Roy expresses her bafflement at the peculiar meeting of East and West in the applause over the bomb in the streets of India. The ultranationalist young men who were celebrating India's nuclear bomb and simultaneously emptying crates of Coke and Pepsi into public drains are asked by Roy: "Coke is Western culture, but the nuclear bomb is an old Indian tradition?"
In the concluding article of the volume, Pankaj Mishra observes that in the new, nuclear India, populism is going to extract a grave cost from the most vulnerable. He writes that "the poor may find that the small portions of bread that occasionally went with the circuses have become even smaller."
Clearly, the essays by Roy and Mishra on India's nuclearization, serving as the volume's bookends, emphasize the importance of that event and hence of India as a subject of attention.
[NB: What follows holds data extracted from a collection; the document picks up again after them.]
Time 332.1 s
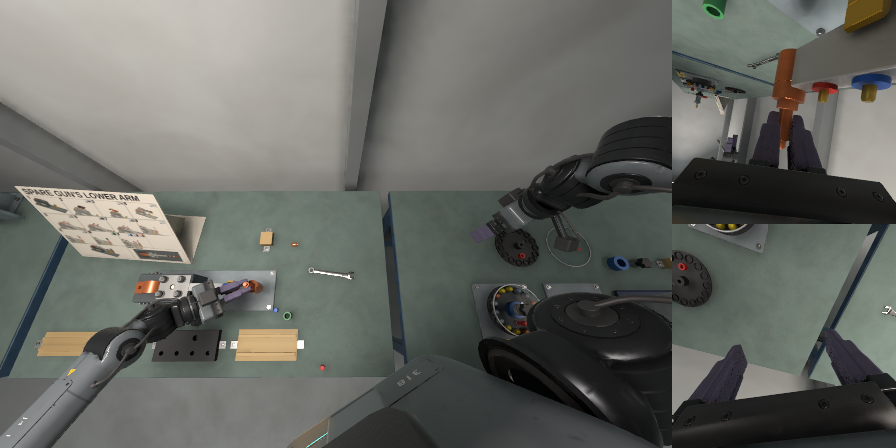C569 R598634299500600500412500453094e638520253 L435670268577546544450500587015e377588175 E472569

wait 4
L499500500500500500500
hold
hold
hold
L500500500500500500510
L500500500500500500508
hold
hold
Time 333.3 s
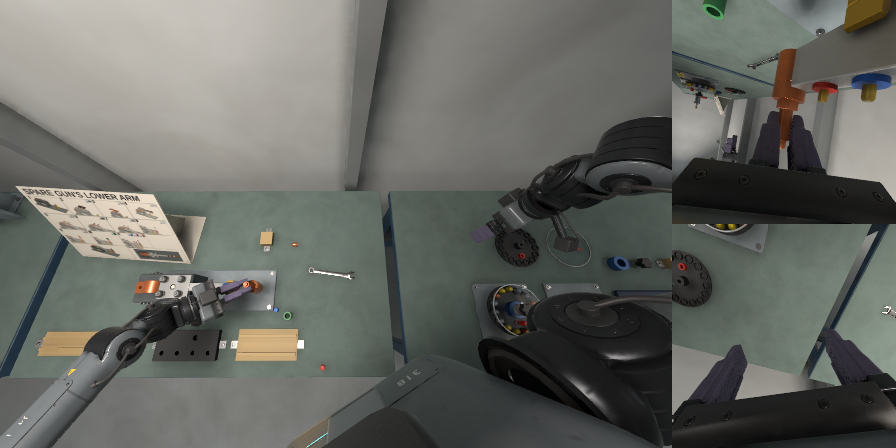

Other essays in the collection--Ian Buruma's report on Chandigarh and Lucknow, Christopher de Bellaigue's brief but hard-hitting and informative account of Bombay, Roderick MacFarquhar's look back at the partition riots of 1947 even as India celebrated its fiftieth anniversary of independence in 1997--all touch upon India's right-wing turn with the rise to prominence of the Bharatiya Janata Party. As it was the BJP government that was responsible for the nuclear tests, this attention to the growth of sectarian ideologies is in sync with the above-mentioned articles by Roy and Mishra.
On the last page of his essay on nuclear India, Mishra writes of the pundits and psephologists discussing the 1998 parliamentary elections. "For days and nights on end," he says, "they discussed events and personalities about whom the most accurate thing one could say was that they would soon be overtaken by events and personalities equally inconsequential." This comment raises a point about the volume as a whole: If the quick flow of events and elections has made some of the essays already appear a bit outdated, what role does India play in the global imagination so as to justify this volume?
It is said that the great Brazilian poet, Joâo Cabral de Melo Neto, had reached a dead end as a poet "until he happened to read one day that life expectancy in his native Recife was even lower than India." The result was his marvelous The Dog Without Feathers, a turn away from symbolism to poetry with social value.
A similar, related impulse might be at work in the publication of India: A Mosaic. One of the essays in the volume, written by Amartya Sen and focusing on Tagore, attests to the complex and progressive response that writers in India have made to the legacies of colonialism as well as to India's troubled modernity. As in the case of Tagore, this response has also often been against the dominant expectations of the West.
Arundhati Roy's recent arrest in protest of a dam project, and her frank and open denunciation of both the Indian government and the World Bank, emblematizes that sophisticated stance. A collection like India: A Mosaic can be considered a tribute to it.
In the larger world, of course, this picture changes a bit. The same year that Roy sold millions of copies of The God of Small Things, another Indian, called Sabeer Bhatia, the inventor of Hotmail, made $400 million from the sale of the e-mail service to Microsoft. Most of the yearly H1-B visas granted by the US government go to Indian software programmers. It is the software writers from India rather than the fiction writers who are wired to the circuits of global production. In this scenario, regardless of all intentions, the publication of a book like Hindoo Holiday or India: A Mosaic, or even The Romantics, is more likely to fill the needs of a holiday at the beach or a transcontinental flight. This, too, is a part of the unsentimental education that World Bank Literature has to offer us.
Lately, an Indian software mogul, Azim Premji, with a personal net worth of more than $9 billion, opined that the United States is hurting itself with "too much liberal-arts education." I guess we ought to consider ourselves well warned.